95 million year old jaw bones from Sahara help scientists identify new pterodactyl

With the help of ancient fossils unearthed in the Sahara desert, scientists have identified a new type of pterosaur (giant flying reptile or pterodactyl) that existed about 95 million years ago.

According to the findings published in the scientific journal PLoS ONE, the scientists consider the newly identified pterosaur to be the earliest example of its kind.

An artists impression of Alanqa saharica, the newly identified pterosaur which lived 95 million years ago in the Kem Kem region of the Sahara on the border of present day Morocco and Algeria - Artist's impression by Davide Bonadonna
An artists impression of Alanqa saharica, the newly identified pterosaur which lived 95 million years ago in the Kem Kem region of the Sahara on the border of present day Morocco and Algeria - Artist's impression by Davide Bonadonna
(Click to enlarge)

Unearthed in three separate pieces, the jaw bone has a total length of 344mm (13.5 inches). Each piece is well preserved, uncrushed, and unlike most other pterosaur fossils, retains its original three dimension shape.

“This pterosaur is distinguished from all others by its lance-shaped lower jaw which had no teeth and looked rather like the beak of a heron,” says Nizar Ibrahim, a PhD research scholar from the UCD School of Medicine and Medical Science, who led the expedition and is the lead author on the scientific paper.

“During the excavation, we also discovered a partial neck vertebra that probably belonged to the same animal, inferring a wing span of about six metres.

Nizar Ibrahim, PhD research scholar at the School of Medicine and Medical Science, University College Dublin who led the expedition, pictured with the jaw bone fragments of Alanqa saharica
Nizar Ibrahim, PhD research scholar at the School of Medicine and Medical Science, University College Dublin who led the expedition, pictured with the jaw bone fragments of Alanqa saharica
(Click to enlarge)

The scientists have named the new pterosaur Alanqa saharica from the Arabic word ‘Al Anqa’ meaning Phoenix, a mythological flying creature that dies in a fire and is reborn from the ashes of that fire.

On the same expedition, and in the same region as where the fossils of Alanqa saharica were uncovered, the scientists also discovered fossils of two other previously identified types of pterosaur. This suggests that several types of pterosaurs lived alongside one another in the same region at the time, each probably specialising in a different ecological niche.

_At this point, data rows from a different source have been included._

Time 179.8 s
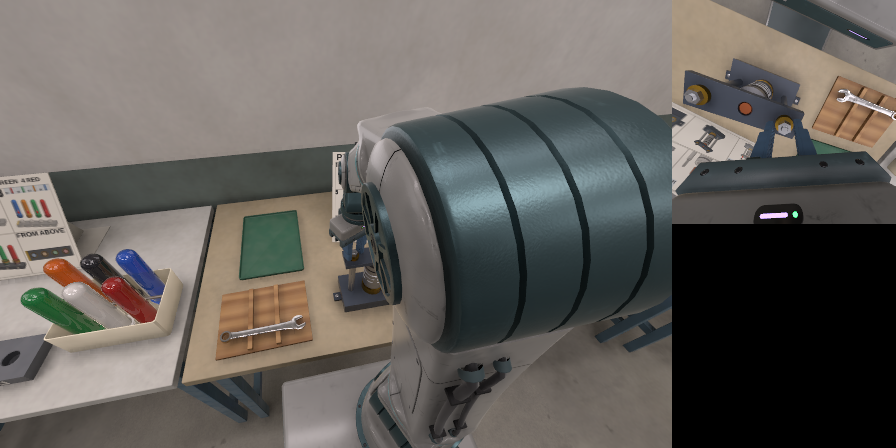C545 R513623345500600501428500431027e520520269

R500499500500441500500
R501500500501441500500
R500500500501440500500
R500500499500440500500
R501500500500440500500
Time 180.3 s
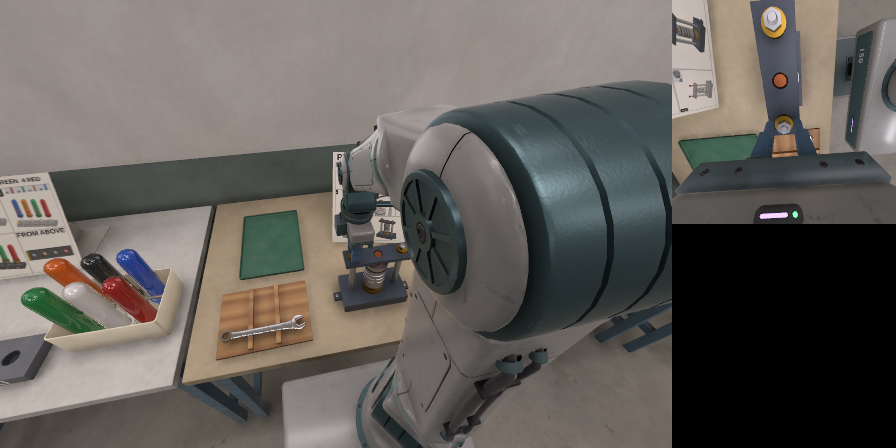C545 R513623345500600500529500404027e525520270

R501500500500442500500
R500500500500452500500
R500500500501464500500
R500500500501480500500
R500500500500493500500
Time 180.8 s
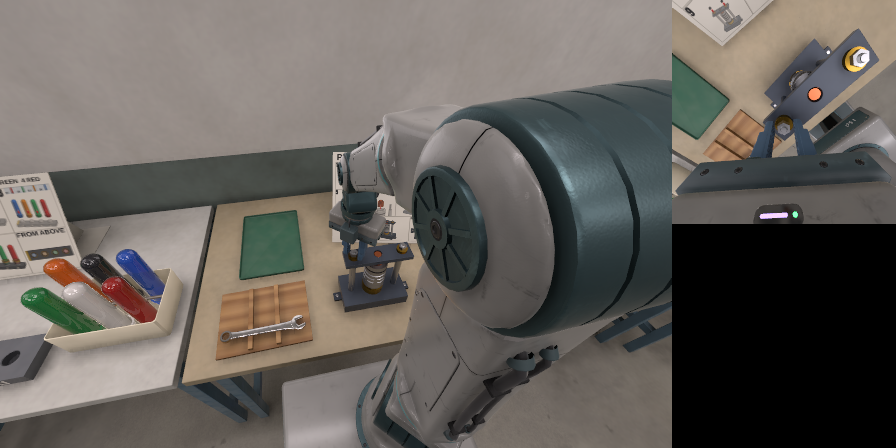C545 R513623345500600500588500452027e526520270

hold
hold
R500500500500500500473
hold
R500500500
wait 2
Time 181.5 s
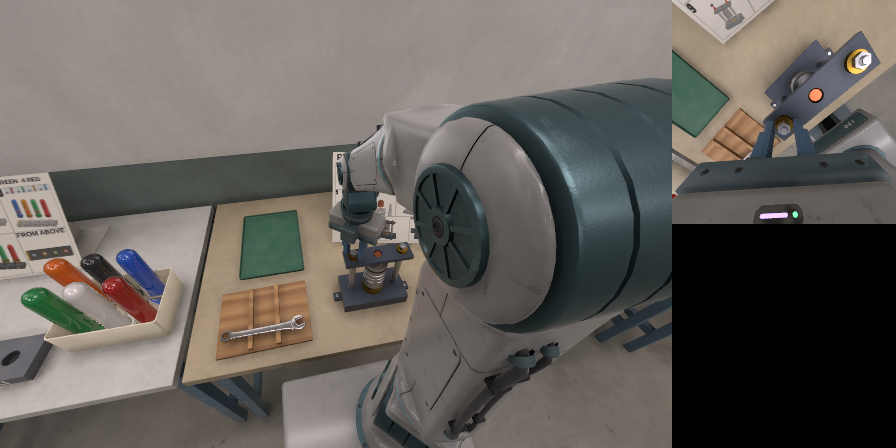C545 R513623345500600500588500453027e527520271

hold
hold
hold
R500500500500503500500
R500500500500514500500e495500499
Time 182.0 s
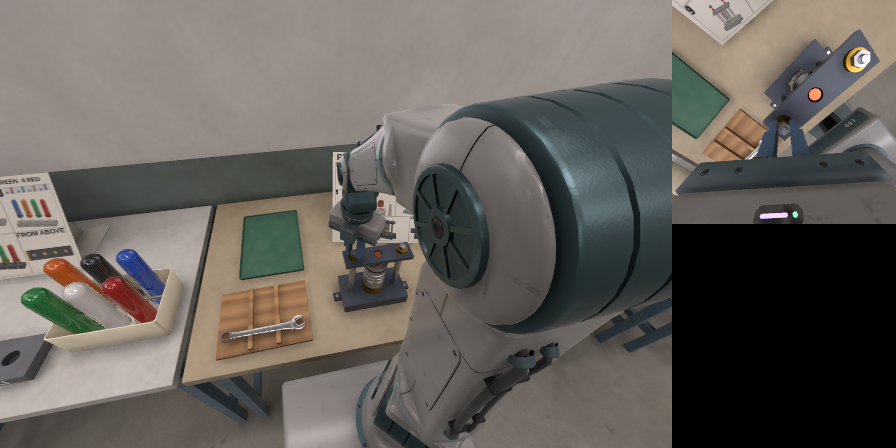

Nizar Ibrahim, PhD research scholar at the School of Medicine and Medical Science, University College Dublin, who led the expedition, unearthing the ancient jaw bone fragments from a site in the Sahara
Nizar Ibrahim, PhD research scholar at the School of Medicine and Medical Science, University College Dublin, who led the expedition, unearthing the ancient jaw bone fragments from a site in the Sahara
(Click to enlarge)

“When this pterosaur was alive, the Sahara desert was a river bed basin lush with tropical plant and animal life,” explains Ibrahim. “This means there were lots of opportunities for different pterosaurs to co-exist, and perhaps feeding on quite different kinds of prey.”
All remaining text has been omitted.